171. Affidavits may be sworn in Seychelles‑


  1. Before a Judge, a Magistrate, a Justice of the Peace, a Notary or the Registrar; and


  1. In any cause or matter, in addition to those mentioned in paragraph (a) before any person specially appointed for the purpose by the Court.


Section 122 (supra) provides for an 'affidavit of fact' in support of the motion. This affidavit of fact is actually evidence given on oath whose purpose is to obviate the necessity for the Court to hear oral evidence (on oath). Therefore, there must be a clear indication on the face of the affidavit to the effect that the facts adduced have in fact been sworn to by the deponent and before a person authorised by law to attest or commission such documents, otherwise it loses its legal cogency. It should be stressed that a legal document must speak for itself without requiring any follow up or explanation from its Commissioner (notary), author or deponent. Even in a small jurisdiction like ours where everybody knows everyone, it is immaterial whether the Judge or the reader encountering such document knows the status of its Commissioner or the circumstances under which it was prepared.

Suffice it to say that although in Seychelles the functions of a notary public and attorney-at-law can be fused and embedded in one and the same person, there is a clear and distinct demarcation when it comes to executing the two independent roles. Indeed there is no doubt that Ms Pool is both an attorney-at-law and a notary public and has signed various court documents in the different capacities, each capacity with a distinct role to play.
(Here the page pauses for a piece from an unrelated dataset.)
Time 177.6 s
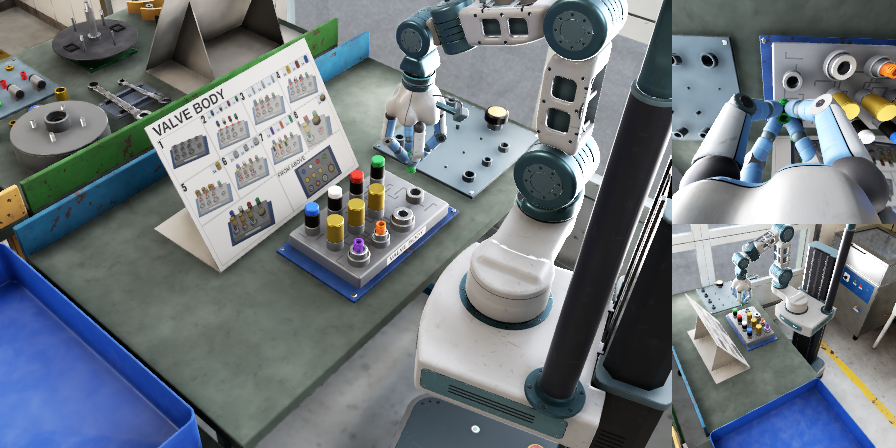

Regarding the affidavit or document in question, she signed it in her capacity as attorney-at-law and proceeded to stamp it as such. It would be unfair for the Court to take on the onerous duty of speculating or venturing to look into the intention of Ms Pool when she signed the affidavit in that capacity other than that of notary public. That document has not passed the above test since its purported commissioner is precluded by section 171 (supra) and as such cannot qualify as an affidavit of fact envisaged in section 122 (supra). The applicant and his counsel ought to have acted with more diligence and responsibility by at least perusing the pleadings for possible defects before filing the same in Court.
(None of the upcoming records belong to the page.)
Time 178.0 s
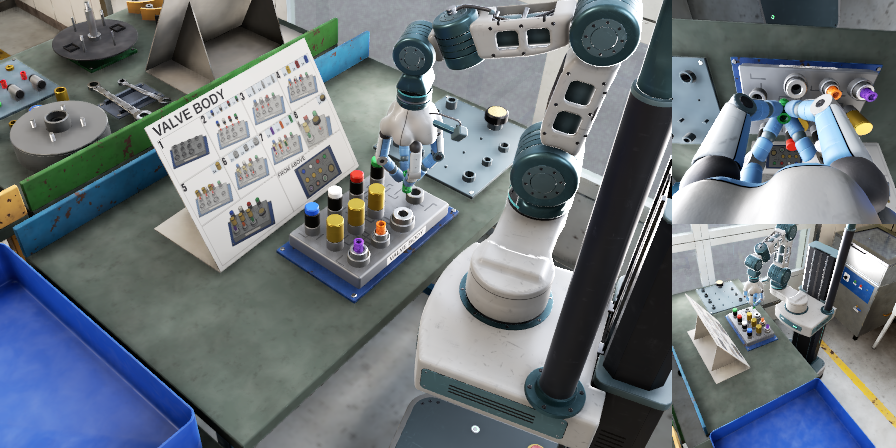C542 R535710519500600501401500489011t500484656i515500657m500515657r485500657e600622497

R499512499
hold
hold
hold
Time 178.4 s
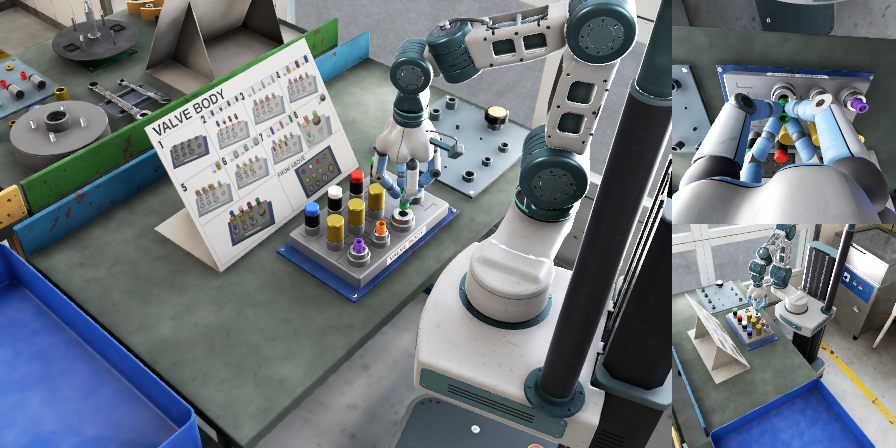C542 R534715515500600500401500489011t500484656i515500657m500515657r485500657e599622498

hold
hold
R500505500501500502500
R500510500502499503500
In my view no amount of explanation can remedy the situation apart from rectifying it by way of amendment or filing a new affidavit.


Unlike in the present case, in Paul Chow v The Commissioner of Elections and United Opposition v Attorney-General (unreported) CC 8/1995, the Constitutional Court was prepared to put up with the defects in the affidavits on the reasoning that


... petitions seeking redress of infringements of fundamental rights and contraventions of provisions of the constitution should not generally be defeated by procedural deficiencies, unless such deficiencies are fundamentally fatal to the maintenance of such petitions.
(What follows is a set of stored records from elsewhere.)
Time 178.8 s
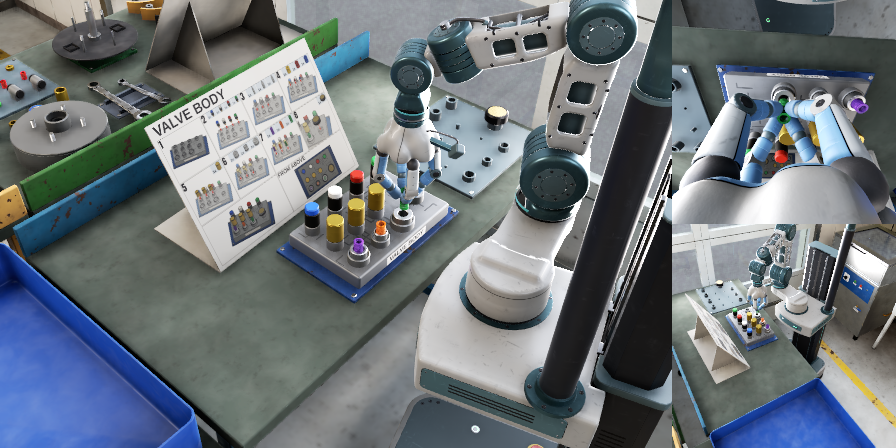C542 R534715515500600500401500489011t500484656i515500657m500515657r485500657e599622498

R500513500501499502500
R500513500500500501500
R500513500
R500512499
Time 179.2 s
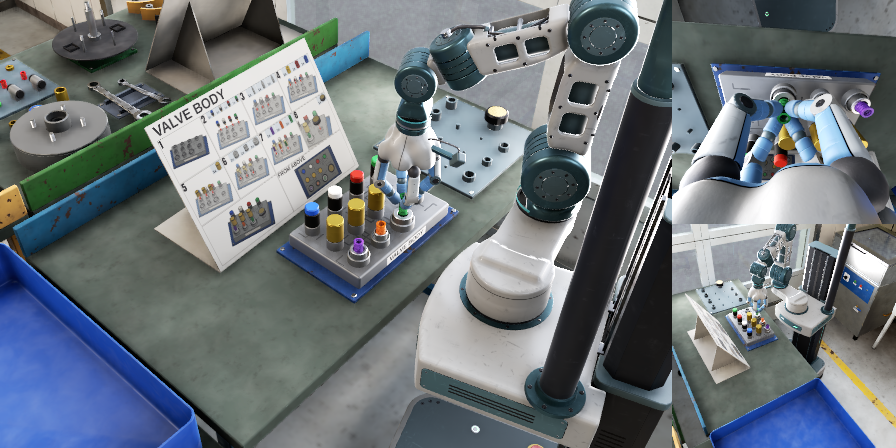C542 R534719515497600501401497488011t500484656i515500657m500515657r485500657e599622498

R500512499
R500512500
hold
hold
Further, the former case was of a very urgent and sensitive nature calling for an immediate solution. It involved a challenge of the constitutionality of an impending general election which affects the whole country.


In the case of Mrs Mersia Chetty v Krishna Levy Chetty (unreported) CS 417/2006 I stated that -


....merely not being supported by an affidavit is not enough reason to warrant a dismissal of a motion especially where the grounds to be argued require no evidence and are, for instance, purely matters of law. A motion drawn in the prescribed form and in general terms sufficiently setting out the grounds on which it is made would suffice where no evidence is required. (see Odongokara v Kamanda (1968) EA 210).


This is an application for incidental demands which, by their very nature and as seen above would require adducing of evidence. There being no accompanying affidavit this application must be found incompetent and dismissed as prayed by Mr. Chang-Sam but without costs. Unless for academic purposes this Court sees no reason in dealing with the other matters raised in the defective application.